The thermal performance of a loop-type heat pipe for passively removing residual heat from spent fuel pool

• Feasibility of applying loop-type heat pipes for SFP is studied.
• The heat transfer rate of the heat pipes was tested.
• The heat transfer coefficient was between 200 and 490 W/m2/s.
• The effect of the water temperature is dominant.
• Three kinds of the filling ratio 27%, 21% and 14% are compared.

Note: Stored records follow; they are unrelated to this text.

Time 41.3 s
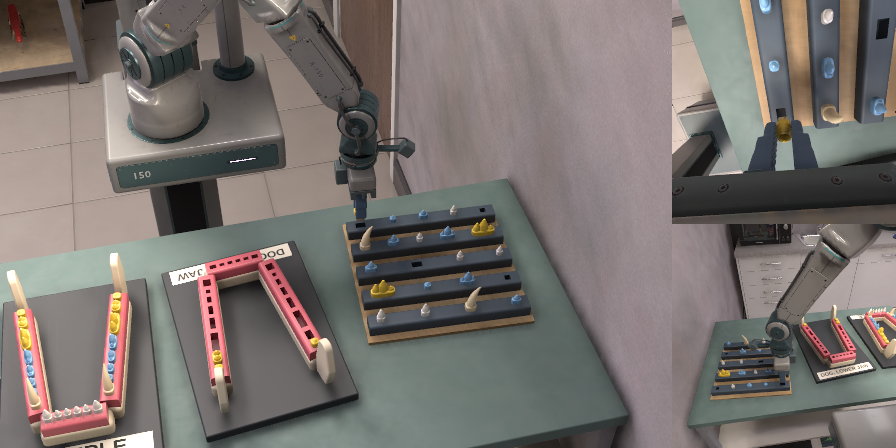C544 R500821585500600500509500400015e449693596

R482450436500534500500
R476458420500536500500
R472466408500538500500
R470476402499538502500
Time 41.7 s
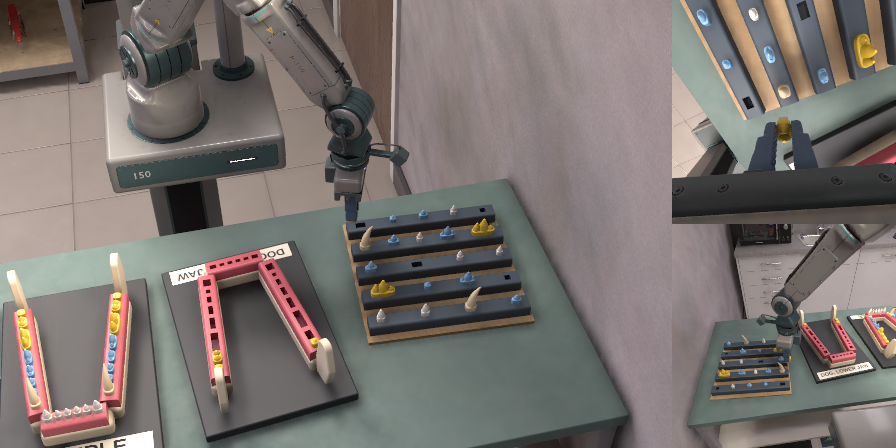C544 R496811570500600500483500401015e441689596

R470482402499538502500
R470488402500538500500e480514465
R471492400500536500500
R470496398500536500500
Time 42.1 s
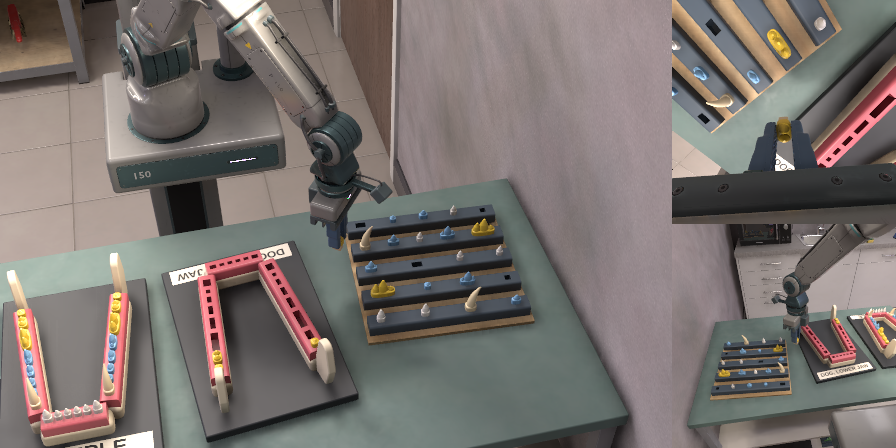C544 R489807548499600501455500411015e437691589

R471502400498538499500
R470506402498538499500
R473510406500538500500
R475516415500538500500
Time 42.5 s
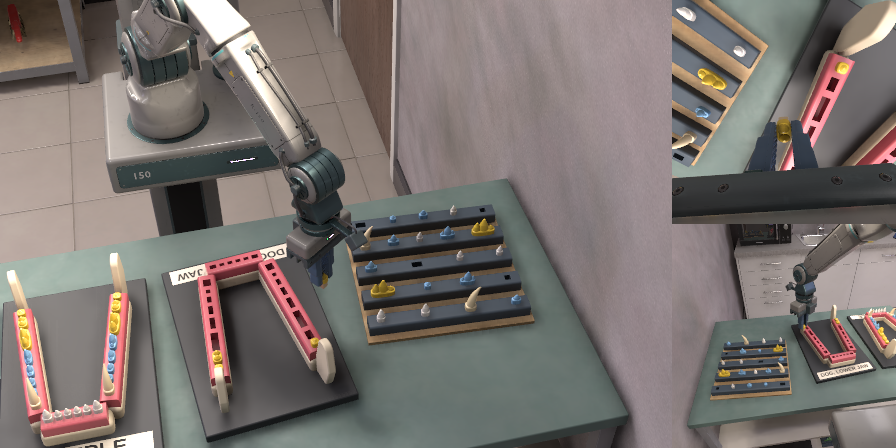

Heat pipe is an efficient heat transfer device without electrically driven parts. Therefore large-scale loop type heat pipe systems have potential uses for passively removing heat from spent fuel pools and reactor cores under the accidental conditions to improve the safety of the nuclear power station. However, temperature difference between the hot water in the spent fuel pool and the ambient air which is the heat sink is small, in the range of 20–60 °C. To understand and predict the heat removal capacity of such a large scale loop type heat pipe in the situation similar to the accidental condition of the spent fuel pool (SFP) for the design purpose, a loop-type heat pipe with a very high and large evaporator has been fabricated and was tested using ammonia as the working fluid. The evaporator with inner diameter of 65 mm and length of 7.6 m is immersed in a hot water tube which simulate the spent fuel pool. The condenser of the loop-type heat pipe is cooled by the air. The tests were performed with the velocity of the hot water in the tube in the range of 0.7–2.1 × 10−2 m/s, the hot water inlet temperature between 50 and 90 °C and the air velocity ranging from 0.5 m/s to 2.5 m/s. Three kinds of the ammonia volumetric filling ratio in the heat pipe were tested, i.e. 27%, 21% and 14%. It is found that the heat transfer rate was in the range of 1.5–14.9 kW, and the heat transfer coefficient of evaporator was between 200 and 490 W/m2/s. It is feasible to use the large scale loop type heat pipe to passively remove the residual heat from SFP. Furthermore, the effect of air velocity, air temperature, water flow rate and temperature is studied. It is indicated that the effect of the water temperature is dominant.